Image: Social Platform’s President Jana Hainsworth hands over the contribution of the high-level multi-stakeholder platform on the Sustainable Development Goals to First Vice-President Frans Timmermans.
On 11 October, the EU Commission’s high-level multi-stakeholder platform on the UN Sustainable Development Goals (SDGs) adopted the contribution to the forthcoming Commission Reflection Paper “Towards a Sustainable Europe by 2030”. Starting from a targeted consultation on the long-term implementation of the SDGs and the Paris agreement on climate change in February 2018, a drafting team from the platform’s management committee was appointed to write the contribution based on inputs by a wide range of platform representatives from the public sector, civil society and the private sector. The final consensus and joint endorsement of the contribution by all members of the platform is a strong signal for Europe to swiftly move forward on implementing the SDGs.
Social Platform, along with Concord, Committee of the Regions, CSR Europe and the European Environmental Bureau, was member of the core drafting team. Considering the different background, expertise and interests of the multi-stakeholder platform members, a common trajectory for sustainable development had to be developed in several steps, accompanied by three rounds of consultation with all members as well as bi-lateral negotiations with some of them in a continued effort to achieve a compromised text.
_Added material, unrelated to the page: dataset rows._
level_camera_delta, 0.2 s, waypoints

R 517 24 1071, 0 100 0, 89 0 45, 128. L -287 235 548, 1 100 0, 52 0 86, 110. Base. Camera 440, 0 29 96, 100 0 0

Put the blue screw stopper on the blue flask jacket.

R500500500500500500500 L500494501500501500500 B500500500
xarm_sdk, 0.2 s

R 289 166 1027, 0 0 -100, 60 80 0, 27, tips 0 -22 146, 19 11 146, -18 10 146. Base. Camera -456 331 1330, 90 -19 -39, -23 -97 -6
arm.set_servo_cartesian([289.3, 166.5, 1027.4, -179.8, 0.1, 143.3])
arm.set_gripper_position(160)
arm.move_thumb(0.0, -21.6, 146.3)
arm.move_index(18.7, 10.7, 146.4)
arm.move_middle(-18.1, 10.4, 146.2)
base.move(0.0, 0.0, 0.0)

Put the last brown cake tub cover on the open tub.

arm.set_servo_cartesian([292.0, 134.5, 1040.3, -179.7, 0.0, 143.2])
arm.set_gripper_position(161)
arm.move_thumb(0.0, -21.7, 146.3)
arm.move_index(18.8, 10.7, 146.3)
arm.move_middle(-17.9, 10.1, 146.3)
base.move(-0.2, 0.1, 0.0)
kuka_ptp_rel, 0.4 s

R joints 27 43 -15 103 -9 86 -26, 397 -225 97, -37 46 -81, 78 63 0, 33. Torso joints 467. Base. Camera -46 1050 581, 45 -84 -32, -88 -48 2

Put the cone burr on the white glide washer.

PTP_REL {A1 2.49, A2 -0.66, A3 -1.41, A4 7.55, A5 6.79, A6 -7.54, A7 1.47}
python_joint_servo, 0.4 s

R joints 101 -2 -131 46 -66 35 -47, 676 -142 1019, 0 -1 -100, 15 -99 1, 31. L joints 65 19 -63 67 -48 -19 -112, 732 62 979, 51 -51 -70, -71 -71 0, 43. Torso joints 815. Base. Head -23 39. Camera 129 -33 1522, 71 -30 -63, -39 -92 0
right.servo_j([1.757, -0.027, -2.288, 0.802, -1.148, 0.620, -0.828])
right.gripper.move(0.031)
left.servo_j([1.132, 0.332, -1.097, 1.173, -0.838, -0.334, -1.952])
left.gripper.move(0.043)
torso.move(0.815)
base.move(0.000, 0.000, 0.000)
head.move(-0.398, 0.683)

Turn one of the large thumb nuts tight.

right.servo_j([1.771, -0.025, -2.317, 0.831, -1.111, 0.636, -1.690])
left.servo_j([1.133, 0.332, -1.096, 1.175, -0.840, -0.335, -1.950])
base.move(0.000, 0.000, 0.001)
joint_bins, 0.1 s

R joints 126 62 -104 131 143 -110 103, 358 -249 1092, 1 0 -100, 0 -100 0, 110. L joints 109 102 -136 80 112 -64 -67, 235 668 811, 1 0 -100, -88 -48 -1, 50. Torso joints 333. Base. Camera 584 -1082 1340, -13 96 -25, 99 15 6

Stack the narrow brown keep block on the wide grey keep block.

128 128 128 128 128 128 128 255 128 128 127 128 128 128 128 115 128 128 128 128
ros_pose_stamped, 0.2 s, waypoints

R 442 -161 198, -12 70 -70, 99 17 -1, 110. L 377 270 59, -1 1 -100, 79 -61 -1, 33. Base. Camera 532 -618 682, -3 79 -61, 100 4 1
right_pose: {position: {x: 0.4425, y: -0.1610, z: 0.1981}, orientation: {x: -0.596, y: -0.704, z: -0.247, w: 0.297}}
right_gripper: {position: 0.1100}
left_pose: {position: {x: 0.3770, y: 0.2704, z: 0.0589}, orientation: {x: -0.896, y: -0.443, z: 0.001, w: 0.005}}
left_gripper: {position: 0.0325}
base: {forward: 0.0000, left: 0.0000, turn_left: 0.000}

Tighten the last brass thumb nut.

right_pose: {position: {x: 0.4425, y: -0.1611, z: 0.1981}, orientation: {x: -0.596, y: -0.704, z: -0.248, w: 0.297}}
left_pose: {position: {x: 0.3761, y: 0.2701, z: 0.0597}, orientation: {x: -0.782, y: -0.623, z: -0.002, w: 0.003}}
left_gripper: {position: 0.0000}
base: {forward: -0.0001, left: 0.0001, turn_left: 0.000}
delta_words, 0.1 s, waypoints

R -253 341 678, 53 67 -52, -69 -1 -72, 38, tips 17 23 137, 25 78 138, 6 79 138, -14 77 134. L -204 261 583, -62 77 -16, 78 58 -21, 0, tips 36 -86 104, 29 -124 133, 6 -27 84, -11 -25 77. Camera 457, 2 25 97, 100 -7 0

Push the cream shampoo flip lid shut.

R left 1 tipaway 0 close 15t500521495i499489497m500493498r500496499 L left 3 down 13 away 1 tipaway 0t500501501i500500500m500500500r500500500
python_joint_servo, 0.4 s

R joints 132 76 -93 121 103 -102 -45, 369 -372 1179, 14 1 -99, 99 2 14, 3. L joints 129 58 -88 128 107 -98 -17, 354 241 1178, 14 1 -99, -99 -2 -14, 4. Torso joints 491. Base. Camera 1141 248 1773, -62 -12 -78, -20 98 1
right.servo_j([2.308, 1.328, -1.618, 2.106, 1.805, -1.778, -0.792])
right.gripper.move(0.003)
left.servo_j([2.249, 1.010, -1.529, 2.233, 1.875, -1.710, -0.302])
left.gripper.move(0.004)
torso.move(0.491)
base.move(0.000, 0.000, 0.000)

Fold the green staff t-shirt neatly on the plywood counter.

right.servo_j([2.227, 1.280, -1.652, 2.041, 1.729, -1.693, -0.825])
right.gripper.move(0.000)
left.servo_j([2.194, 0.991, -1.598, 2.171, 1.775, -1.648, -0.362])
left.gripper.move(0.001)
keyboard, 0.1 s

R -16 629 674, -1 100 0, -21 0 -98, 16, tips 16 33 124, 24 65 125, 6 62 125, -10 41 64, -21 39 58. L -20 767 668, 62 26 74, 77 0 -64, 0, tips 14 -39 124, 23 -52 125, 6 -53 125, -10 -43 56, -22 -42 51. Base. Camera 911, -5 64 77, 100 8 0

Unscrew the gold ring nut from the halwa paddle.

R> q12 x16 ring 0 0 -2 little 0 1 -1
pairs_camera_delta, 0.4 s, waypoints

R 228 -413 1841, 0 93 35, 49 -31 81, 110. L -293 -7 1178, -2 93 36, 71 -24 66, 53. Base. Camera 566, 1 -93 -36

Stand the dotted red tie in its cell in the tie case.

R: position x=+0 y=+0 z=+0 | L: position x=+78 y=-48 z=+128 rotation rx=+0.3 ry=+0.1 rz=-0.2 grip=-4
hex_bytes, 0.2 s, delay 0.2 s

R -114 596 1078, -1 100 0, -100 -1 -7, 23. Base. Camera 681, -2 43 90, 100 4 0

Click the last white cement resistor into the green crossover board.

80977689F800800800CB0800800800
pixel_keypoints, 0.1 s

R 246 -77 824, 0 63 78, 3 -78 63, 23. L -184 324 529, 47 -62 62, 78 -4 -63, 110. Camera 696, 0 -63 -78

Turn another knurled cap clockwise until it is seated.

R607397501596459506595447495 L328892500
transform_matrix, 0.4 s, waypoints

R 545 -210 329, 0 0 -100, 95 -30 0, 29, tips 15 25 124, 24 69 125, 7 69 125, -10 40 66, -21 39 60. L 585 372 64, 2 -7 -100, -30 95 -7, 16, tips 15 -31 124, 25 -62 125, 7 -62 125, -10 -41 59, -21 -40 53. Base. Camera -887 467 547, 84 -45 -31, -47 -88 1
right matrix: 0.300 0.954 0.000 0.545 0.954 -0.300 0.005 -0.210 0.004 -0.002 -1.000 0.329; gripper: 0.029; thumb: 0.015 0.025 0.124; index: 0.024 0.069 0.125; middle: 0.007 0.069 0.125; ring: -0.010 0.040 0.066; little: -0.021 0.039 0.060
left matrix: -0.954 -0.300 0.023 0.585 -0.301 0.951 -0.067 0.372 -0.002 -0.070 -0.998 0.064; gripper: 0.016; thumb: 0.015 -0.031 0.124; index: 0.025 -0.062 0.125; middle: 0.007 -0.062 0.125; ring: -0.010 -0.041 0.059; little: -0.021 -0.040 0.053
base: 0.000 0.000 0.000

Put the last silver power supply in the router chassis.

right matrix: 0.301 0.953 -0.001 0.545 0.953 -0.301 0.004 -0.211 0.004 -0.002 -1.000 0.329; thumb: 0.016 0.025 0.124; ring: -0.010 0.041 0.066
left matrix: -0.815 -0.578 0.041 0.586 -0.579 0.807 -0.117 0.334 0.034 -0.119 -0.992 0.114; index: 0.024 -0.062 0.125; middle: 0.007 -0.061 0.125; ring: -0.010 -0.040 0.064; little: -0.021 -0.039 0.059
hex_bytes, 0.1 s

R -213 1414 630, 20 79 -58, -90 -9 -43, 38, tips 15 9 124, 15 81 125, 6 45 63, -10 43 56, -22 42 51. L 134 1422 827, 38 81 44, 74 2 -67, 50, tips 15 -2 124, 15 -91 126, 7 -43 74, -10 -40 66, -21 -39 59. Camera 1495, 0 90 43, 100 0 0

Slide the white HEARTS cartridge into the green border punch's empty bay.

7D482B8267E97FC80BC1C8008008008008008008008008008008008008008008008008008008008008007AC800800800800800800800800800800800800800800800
The outcome presents, inter alia, recommendations on a Sustainable Europe 2030 strategy to guide all EU policies and programmes, fundamental principles to enable a just and fair transition, the mainstreaming of SDGs in key governance mechanisms such as the European Semester cycle, and recommendations on key EU policy areas which encompass social, economic, environmental and governance dimensions of sustainable development in a synergistic manner.
You can find an infographic summary of the report here and the full report here
As stated in the foreword to the contribution by First-Vice President Timmermans and Vice-President Katainen, the report is not an end in itself, but part of a collaborative process in building a sustainable future for Europe. Hence it will be crucial to build on this broad dialogue while planning the future of work of the multi-stakeholder platform, which also includes three members of the Social Platform: the European Public Health Alliance (EPHA), COFACE Families Europe and the European Youth Forum. With respect to next year’s political agenda, this work is a key element in the debate on the Future of Europe and will be presented together with the European Commission’s reflection paper (due to come out early 2019) to European leaders at the Sibiu Summit in May 2019. It should also provide a guiding compass on the SDGs in the run up to the European elections, while informing EU’S post-2020 political priorities (including in the remaining multi-annual financial framework negotiations) as well as the 2019 High-level Political Forum (HLPF) at the United Nations in New York.
Image: All participants of the meeting with Frans Timmermans, First Vice-President of the European Commission.